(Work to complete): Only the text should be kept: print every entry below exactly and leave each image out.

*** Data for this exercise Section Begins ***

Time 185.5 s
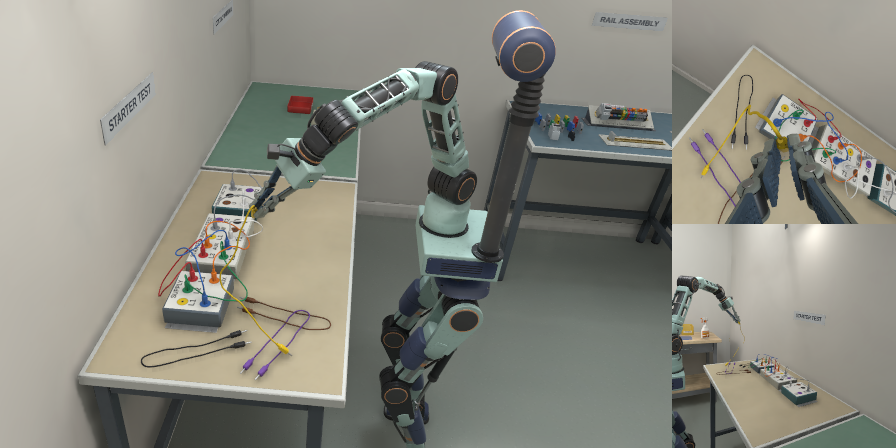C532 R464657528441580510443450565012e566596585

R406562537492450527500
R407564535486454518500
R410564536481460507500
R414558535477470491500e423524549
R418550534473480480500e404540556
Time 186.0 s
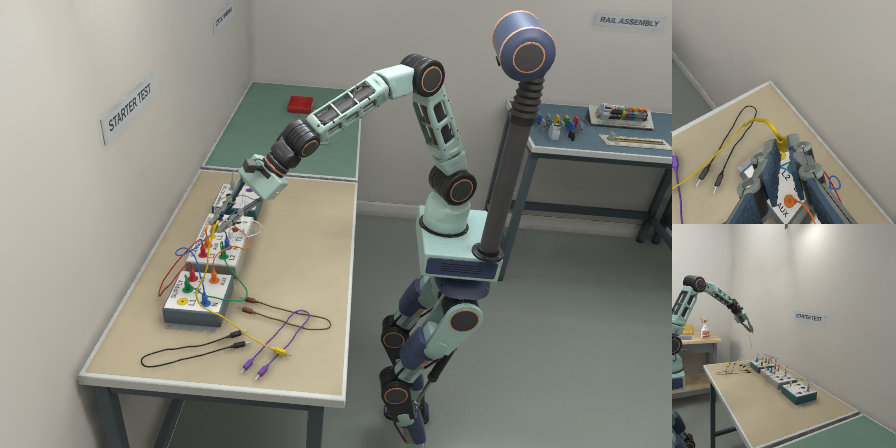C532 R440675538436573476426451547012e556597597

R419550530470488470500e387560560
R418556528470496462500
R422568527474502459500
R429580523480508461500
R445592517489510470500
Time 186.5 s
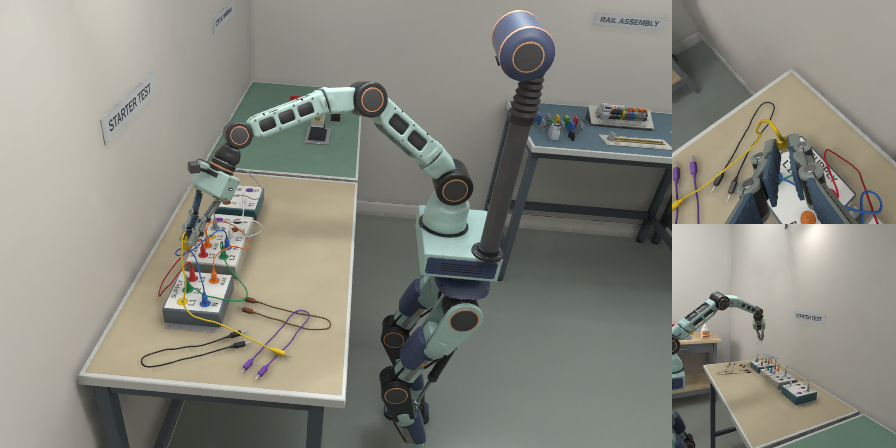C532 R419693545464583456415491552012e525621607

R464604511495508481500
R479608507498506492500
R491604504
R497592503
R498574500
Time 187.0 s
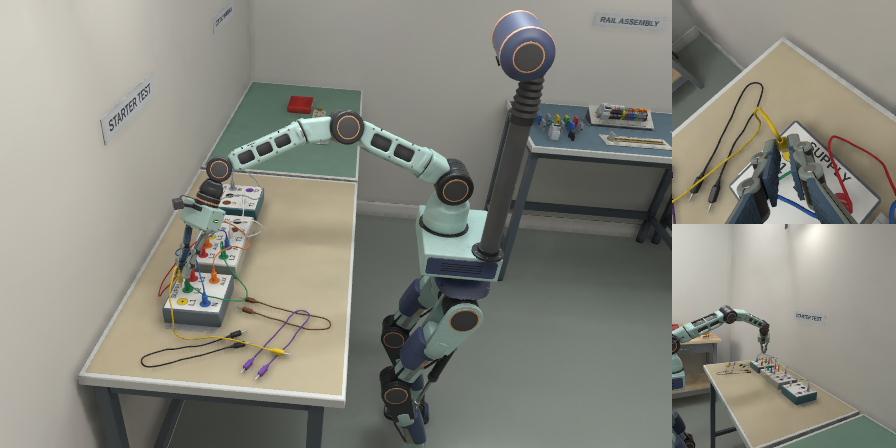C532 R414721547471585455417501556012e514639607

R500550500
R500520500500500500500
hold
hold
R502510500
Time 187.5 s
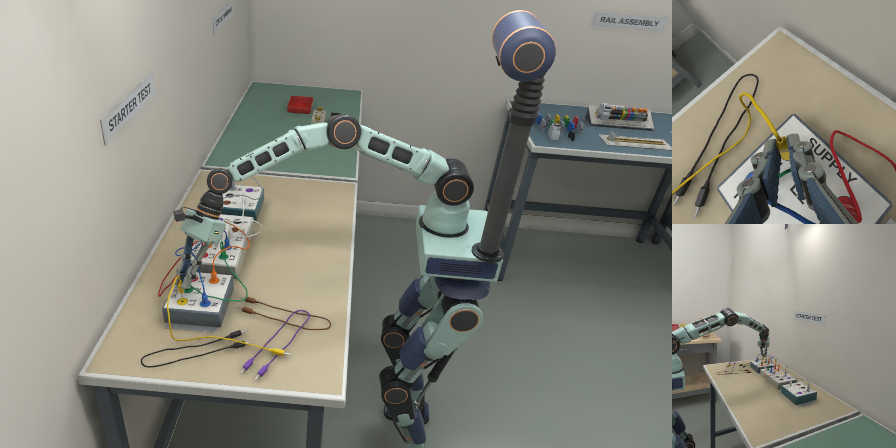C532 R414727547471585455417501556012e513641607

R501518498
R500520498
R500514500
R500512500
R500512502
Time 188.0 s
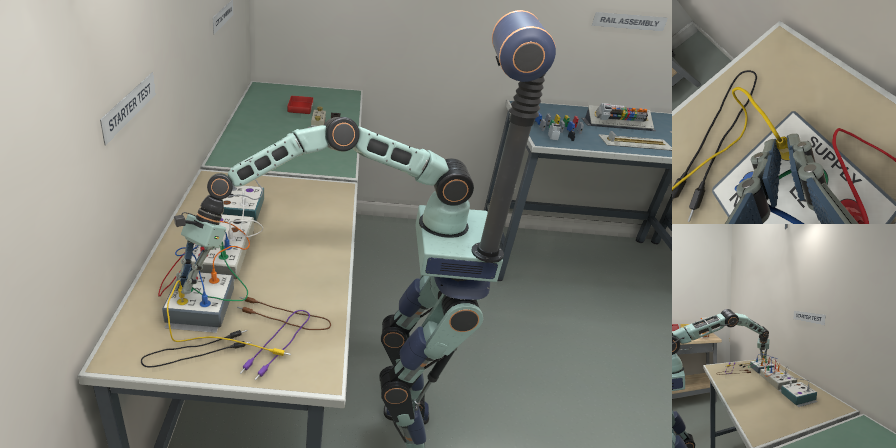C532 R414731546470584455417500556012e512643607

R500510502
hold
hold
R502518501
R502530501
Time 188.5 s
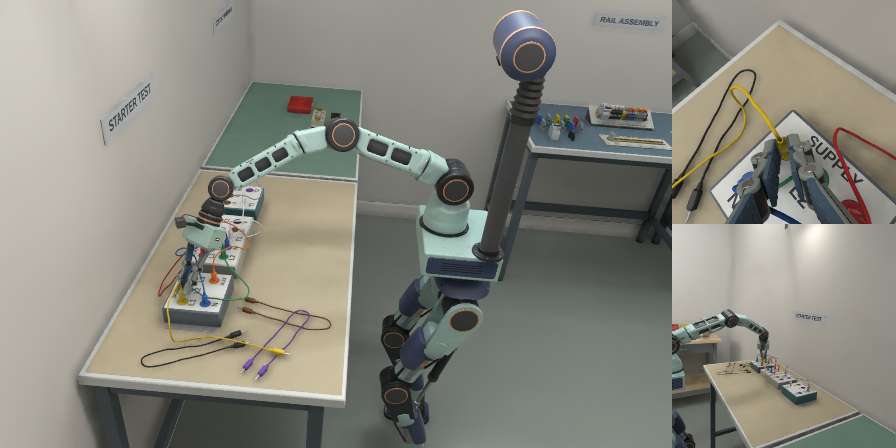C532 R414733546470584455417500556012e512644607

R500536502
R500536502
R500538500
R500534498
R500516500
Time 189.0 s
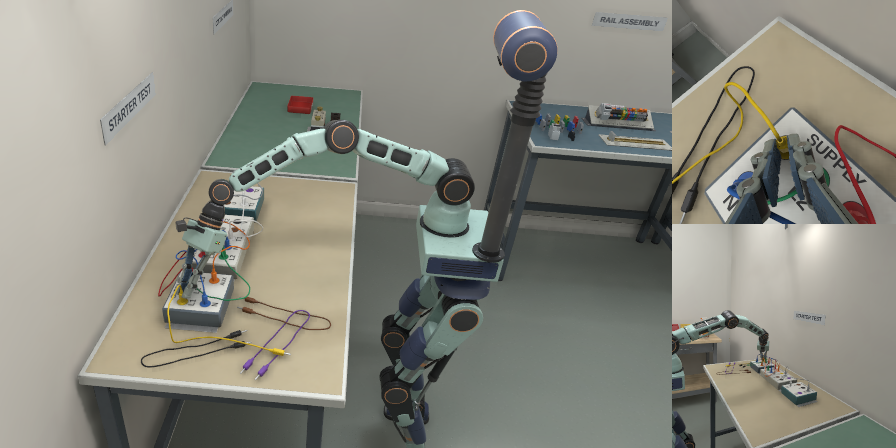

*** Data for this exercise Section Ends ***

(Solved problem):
Time 185.5 s
C532 R464657528441580510443450565012e566596585

R406562537492450527500
R407564535486454518500
R410564536481460507500
R414558535477470491500e423524549
R418550534473480480500e404540556
Time 186.0 s
C532 R440675538436573476426451547012e556597597

R419550530470488470500e387560560
R418556528470496462500
R422568527474502459500
R429580523480508461500
R445592517489510470500
Time 186.5 s
C532 R419693545464583456415491552012e525621607

R464604511495508481500
R479608507498506492500
R491604504
R497592503
R498574500
Time 187.0 s
C532 R414721547471585455417501556012e514639607

R500550500
R500520500500500500500
hold
hold
R502510500
Time 187.5 s
C532 R414727547471585455417501556012e513641607

R501518498
R500520498
R500514500
R500512500
R500512502
Time 188.0 s
C532 R414731546470584455417500556012e512643607

R500510502
hold
hold
R502518501
R502530501
Time 188.5 s
C532 R414733546470584455417500556012e512644607

R500536502
R500536502
R500538500
R500534498
R500516500
Time 189.0 s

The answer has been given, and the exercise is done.